Further testing could bring hydropower to more Alaska villages

Left, the hydrokinetic turbine tested in Eagle shown laying on the deck of its platform barge and, right, submerged into the Yukon River. (Photos courtesy of New Energy Corp.)
Left, the hydrokinetic turbine tested in Eagle shown laying on the deck of its platform barge and, right, submerged into the Yukon River. (Photos courtesy of New Energy Corp.)

Ever since researchers began field-testing in Alaska with small hydropower systems that generate electricity with a turbine submerged in a river, they’ve had to deal with such real-world setbacks as the generators getting hammered by logs carried along in the river’s current.

That’s what happened to hydrokinetic generators soon after they were submerged in the Yukon River at Ruby in 2008 and Eagle in 2010. But Jeremy Kasper and other researchers with the Alaska Center for Energy and Power say lessons learned from those tests helped them develop a structure called a “debris diverter” to protect the generators.

“It’s a big step forward,” he said. “I think it really opens up a lot of opportunities that kind of had shut the door after Ruby and Eagle.”

Kasper and his team working at a test site in Nenana are now focusing attention on other problems that have held back development of hydrokinetic-generating systems, which hold the promise of both providing renewable energy to remote communities and off-setting the cost of generating power with diesel-fueled generators – fuel that can cost 10 dollars a gallon, or more, in the Bush.

“The real issue is technological,” he said. “We’ve got to overcome these technological hurdles. And then we can start driving down the cost of energy.”

Most of those hurdles were cleared before the field tests in the Power Systems Integration Laboratory, a facility at the University of Alaska Fairbanks managed by the Alaska Center for Energy and Power, or ACEP.

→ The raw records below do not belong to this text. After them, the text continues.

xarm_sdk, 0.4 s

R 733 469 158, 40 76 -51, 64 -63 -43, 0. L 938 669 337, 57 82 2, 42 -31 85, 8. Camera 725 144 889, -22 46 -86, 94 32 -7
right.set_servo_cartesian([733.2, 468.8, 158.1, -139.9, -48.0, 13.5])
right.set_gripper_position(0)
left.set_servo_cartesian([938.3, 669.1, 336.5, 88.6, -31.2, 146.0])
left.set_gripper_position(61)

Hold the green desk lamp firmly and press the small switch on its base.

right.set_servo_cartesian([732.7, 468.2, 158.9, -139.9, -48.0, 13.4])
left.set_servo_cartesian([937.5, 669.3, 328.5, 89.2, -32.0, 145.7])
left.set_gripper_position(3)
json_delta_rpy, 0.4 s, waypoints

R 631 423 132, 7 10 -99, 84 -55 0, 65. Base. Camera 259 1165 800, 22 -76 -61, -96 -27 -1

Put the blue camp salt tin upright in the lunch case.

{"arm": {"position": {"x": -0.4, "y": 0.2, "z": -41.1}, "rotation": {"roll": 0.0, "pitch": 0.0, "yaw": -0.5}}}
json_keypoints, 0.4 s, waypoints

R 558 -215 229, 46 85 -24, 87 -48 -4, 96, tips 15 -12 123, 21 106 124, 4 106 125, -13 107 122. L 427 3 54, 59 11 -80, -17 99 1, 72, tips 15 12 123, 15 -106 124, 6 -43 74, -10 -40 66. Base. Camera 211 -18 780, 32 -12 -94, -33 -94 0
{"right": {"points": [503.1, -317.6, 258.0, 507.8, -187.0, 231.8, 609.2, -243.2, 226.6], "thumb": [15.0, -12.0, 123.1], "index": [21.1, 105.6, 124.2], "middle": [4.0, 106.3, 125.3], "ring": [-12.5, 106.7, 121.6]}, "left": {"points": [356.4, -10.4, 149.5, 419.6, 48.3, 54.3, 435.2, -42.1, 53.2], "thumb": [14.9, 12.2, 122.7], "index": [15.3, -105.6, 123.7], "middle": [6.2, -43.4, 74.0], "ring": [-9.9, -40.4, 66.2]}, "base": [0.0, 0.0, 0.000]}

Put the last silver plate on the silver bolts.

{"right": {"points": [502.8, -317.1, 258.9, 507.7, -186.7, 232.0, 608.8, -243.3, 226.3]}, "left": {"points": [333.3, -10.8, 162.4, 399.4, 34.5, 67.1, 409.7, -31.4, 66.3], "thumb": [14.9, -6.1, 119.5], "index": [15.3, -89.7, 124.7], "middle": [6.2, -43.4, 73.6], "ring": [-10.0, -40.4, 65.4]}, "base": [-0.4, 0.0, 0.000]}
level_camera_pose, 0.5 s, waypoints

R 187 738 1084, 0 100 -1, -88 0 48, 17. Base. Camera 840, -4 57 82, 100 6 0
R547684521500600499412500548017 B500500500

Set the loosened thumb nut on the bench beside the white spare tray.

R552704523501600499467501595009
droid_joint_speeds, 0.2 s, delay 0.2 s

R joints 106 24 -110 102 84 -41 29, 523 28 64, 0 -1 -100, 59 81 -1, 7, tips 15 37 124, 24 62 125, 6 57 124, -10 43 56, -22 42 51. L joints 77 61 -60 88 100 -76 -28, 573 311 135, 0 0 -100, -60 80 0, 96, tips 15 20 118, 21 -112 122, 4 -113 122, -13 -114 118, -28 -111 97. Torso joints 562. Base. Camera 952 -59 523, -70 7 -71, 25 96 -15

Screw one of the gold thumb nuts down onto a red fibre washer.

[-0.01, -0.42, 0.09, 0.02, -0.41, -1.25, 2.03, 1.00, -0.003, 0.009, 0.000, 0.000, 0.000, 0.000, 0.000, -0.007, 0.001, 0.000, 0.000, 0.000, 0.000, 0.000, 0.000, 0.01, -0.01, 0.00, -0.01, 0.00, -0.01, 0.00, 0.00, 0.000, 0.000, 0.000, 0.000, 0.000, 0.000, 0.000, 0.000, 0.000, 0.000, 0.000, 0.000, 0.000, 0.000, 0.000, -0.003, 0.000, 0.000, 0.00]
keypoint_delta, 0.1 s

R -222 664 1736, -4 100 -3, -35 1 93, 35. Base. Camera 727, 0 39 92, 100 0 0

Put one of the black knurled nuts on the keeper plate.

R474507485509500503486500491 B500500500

Marc Mueller-Stoffels, program director of ACEP's Power Systems Integration Program, in the Power Systems Integration Laboratory. He's also a research assistant professor with UAF's Institute of Northern Engineering. (Photo courtesy of the University of Alaska Fairbanks)
Marc Mueller-Stoffels, program director of ACEP’s Power Systems Integration Program, in the Power Systems Integration Laboratory. He’s also a research assistant professor with UAF’s Institute of Northern Engineering. (Photo courtesy of the University of Alaska Fairbanks)

“We see ourselves as kind of a last stop for technology before it can go for a long-term test deployment,” says Marc Mueller-Stoffels, who directs ACEP’s power systems integration program. The program tests systems that generate electricity from such renewable-energy sources as hydro, wind and solar and then helps develop technologies to integrate that power into remote communities’ microgrids.

“By troubleshooting a lot of the R&D issues in a laboratory’s controlled settings, we can create the worst-case conditions and see how the system interacts with the typical components of a grid,” he said.

Mueller-Stoffels says hydrokinetic technology is promising but needs more development before its industry is likely to begin manufacturing and marketing river-powered generators on a scale that will make such systems reliable and affordable – like what happened in recent years with wind- and solar-energy powered systems.

“I would say roughly the hydrokinetics industry is somewhere where the wind industry was in the ’80s,” he said.

Mueller-Stoffels says hydrokinetic technology developed in Alaska’s rigorous conditions will help researchers design systems that can be used worldwide.